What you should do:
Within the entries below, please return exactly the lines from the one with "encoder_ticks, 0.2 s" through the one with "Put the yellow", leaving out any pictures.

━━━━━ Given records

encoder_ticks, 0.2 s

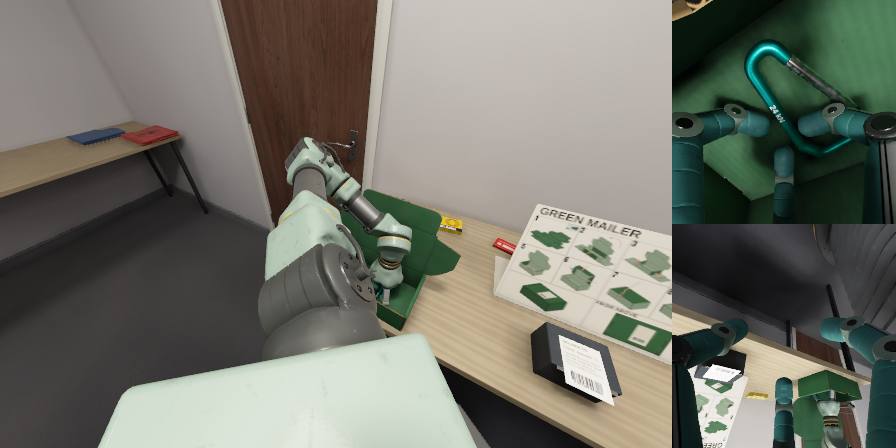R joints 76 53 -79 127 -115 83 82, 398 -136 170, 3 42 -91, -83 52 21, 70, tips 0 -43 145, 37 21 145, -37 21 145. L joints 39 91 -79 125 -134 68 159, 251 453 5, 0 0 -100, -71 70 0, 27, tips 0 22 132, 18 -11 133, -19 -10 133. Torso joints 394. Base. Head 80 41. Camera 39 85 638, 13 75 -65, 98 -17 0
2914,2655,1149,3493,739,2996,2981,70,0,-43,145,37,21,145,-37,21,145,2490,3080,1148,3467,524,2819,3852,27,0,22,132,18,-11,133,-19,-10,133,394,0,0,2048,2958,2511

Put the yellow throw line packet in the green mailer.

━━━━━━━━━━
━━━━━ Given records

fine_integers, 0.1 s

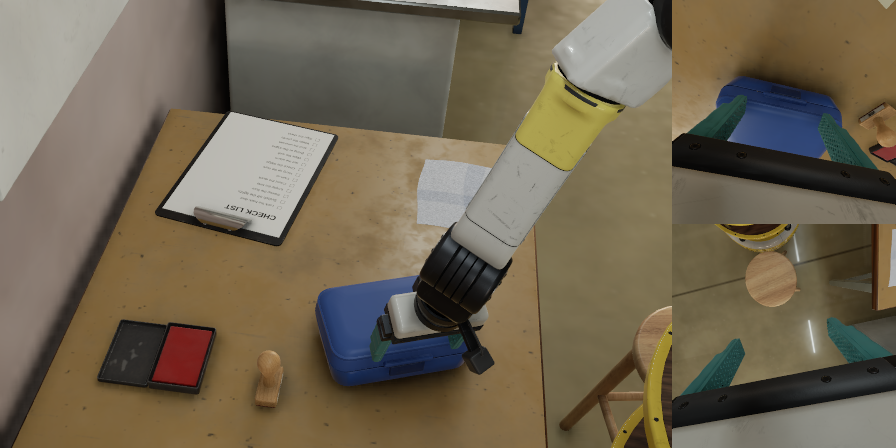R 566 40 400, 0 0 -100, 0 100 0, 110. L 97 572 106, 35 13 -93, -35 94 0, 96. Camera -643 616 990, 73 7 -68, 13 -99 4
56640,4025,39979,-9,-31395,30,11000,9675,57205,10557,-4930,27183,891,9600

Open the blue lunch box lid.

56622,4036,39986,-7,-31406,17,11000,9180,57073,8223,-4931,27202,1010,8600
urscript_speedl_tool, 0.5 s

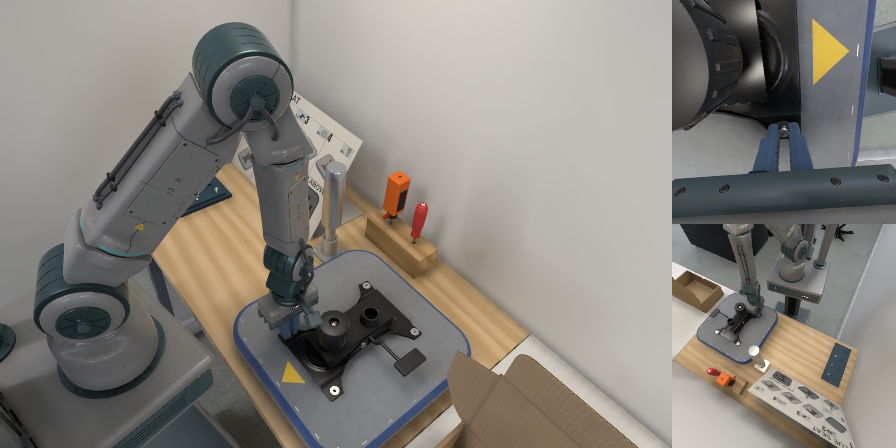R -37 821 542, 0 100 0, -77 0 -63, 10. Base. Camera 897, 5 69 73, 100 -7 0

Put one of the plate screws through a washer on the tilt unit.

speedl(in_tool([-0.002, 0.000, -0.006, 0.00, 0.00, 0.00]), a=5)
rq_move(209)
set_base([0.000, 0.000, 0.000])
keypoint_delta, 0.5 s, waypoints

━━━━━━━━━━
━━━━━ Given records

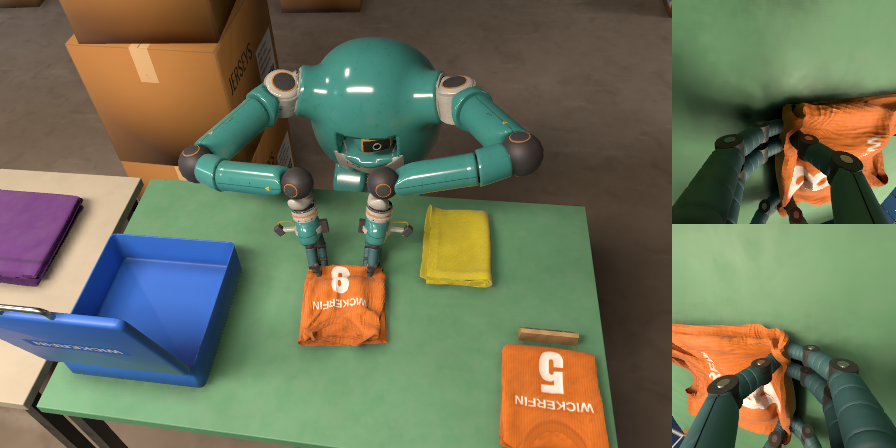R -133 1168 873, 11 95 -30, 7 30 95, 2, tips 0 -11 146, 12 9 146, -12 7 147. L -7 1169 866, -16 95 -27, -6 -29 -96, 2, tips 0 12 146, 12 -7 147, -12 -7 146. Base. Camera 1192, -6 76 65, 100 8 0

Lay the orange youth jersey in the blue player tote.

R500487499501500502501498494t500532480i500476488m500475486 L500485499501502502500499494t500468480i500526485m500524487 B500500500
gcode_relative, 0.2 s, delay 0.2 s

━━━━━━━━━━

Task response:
encoder_ticks, 0.2 s

R joints 76 53 -79 127 -115 83 82, 398 -136 170, 3 42 -91, -83 52 21, 70, tips 0 -43 145, 37 21 145, -37 21 145. L joints 39 91 -79 125 -134 68 159, 251 453 5, 0 0 -100, -71 70 0, 27, tips 0 22 132, 18 -11 133, -19 -10 133. Torso joints 394. Base. Head 80 41. Camera 39 85 638, 13 75 -65, 98 -17 0
2914,2655,1149,3493,739,2996,2981,70,0,-43,145,37,21,145,-37,21,145,2490,3080,1148,3467,524,2819,3852,27,0,22,132,18,-11,133,-19,-10,133,394,0,0,2048,2958,2511

Put the yellow throw line packet in the green mailer.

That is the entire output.